Verse 2: Help us to help each other, Lord,
each other’s cross to bear;
let all their friendly aid afford,
and feel each other’s care.

Verse 5: To thee, inseparably joined,
let ALL our spirits cleave;
O may we ALL the loving mind
that was in thee receive.

If I may, who comprises the “all” in these verses? Is it just us, the people already here? Are we all that matters to God? Of course not! The gospel is not for us alone; it’s for everyone. And I hear in these texts an acknowledgement that we’re called to do what we can to get that message out to ALL people.

Jesus told his disciples that there was only one indicator that they were his followers. John 13:35 – “This is how everyone will know that you are my disciples, when you love each other.” And I think “each other” meant more than just those who were currently a part of their circle.  I think it included those who were currently outside of their circle, but who would eventually be a part of it. And how would they become a part of it if not by those currently within the circle breaking away from the circle and taking the message out.

I don’t have all the answers to how we might do this. But what I do bring to the table is a certain outside perspective of what is and what can be. And I’m encouraging us to consider these two things. First, that we choose to make those outside of our church, those who aren’t currently here, a priority. This would constitute a heart-change on our part. The first step toward any change in one’s life is to choose to adopt a new attitude, to choose to look at things from a different perspective than you’ve normally done. Changing one’s behaviors won’t happen without first addressing the motivations. I think the first thing we have to do is to agree that moving out beyond our four walls is a good and necessary thing to do.

And second, that we actually put our money where our months are by demonstrating this commitment through our budget and our programming. That we put some thought into figuring out how to connect with people outside of ourselves on their turf and do ministry there. That we order our church life around helping others come to faith and grow in their faith.

With that said, let me very quickly address the first concern that will be raised. Pastor, if we make others a priority, what about those of us who are here? I’d bet my next paycheck that that question has already crossed some of your minds. Well, here’s my response. I’m almost certain there’s never been a church which made ministry to those outside their church a high priority at the expense of those already there. A church will take care of itself. In fact, by human nature, that’s our default. I guarantee we’ll make sure we’re cared for. On the other hand, the world is full of churches who took care of themselves at the total expense of those not there.
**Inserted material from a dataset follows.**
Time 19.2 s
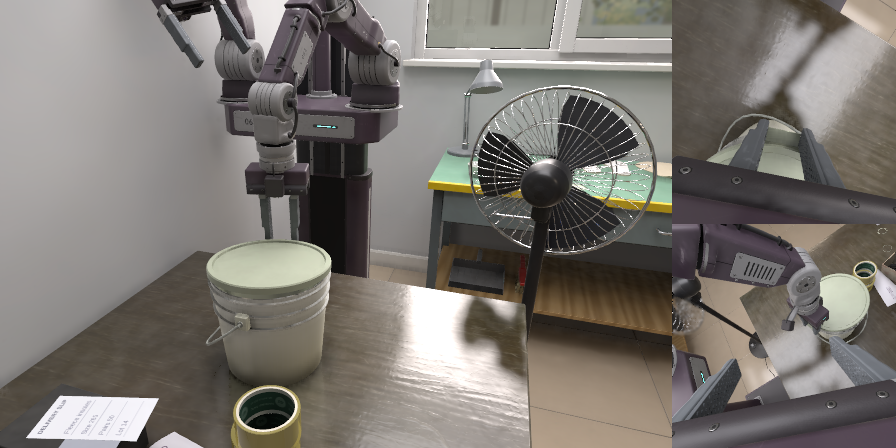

Here’s a quick parallel. The day they announced in church that I’d had a heart attack, a church member dropped by the house because he wanted to make sure I didn’t make the same mistake he did. He told us that he’d had two heart attacks, and the second one was the result of a bad decision he made after the first one. After his first heart attack, he faithfully took his medications but didn’t change his lifestyle. He figured the med were enough. But they weren’t, and he suffered another heart attack. After that, he took his meds and he changed his lifestyle. Doing both was the only way of being healthy.

Focusing on ourselves and making sure we’re meeting our own needs just isn’t enough. To be a thriving, vital church, we absolutely must do both. Yes, it’s important to take care of ourselves, but in a certain way, it’s even more important that reach out and connect with those outside of ourselves. Then, and only then, will we truly be a church that is for all and of all.

We are a church, and we have a steeple. Now let’s open our doors and go out to see all the people. Let’s pray.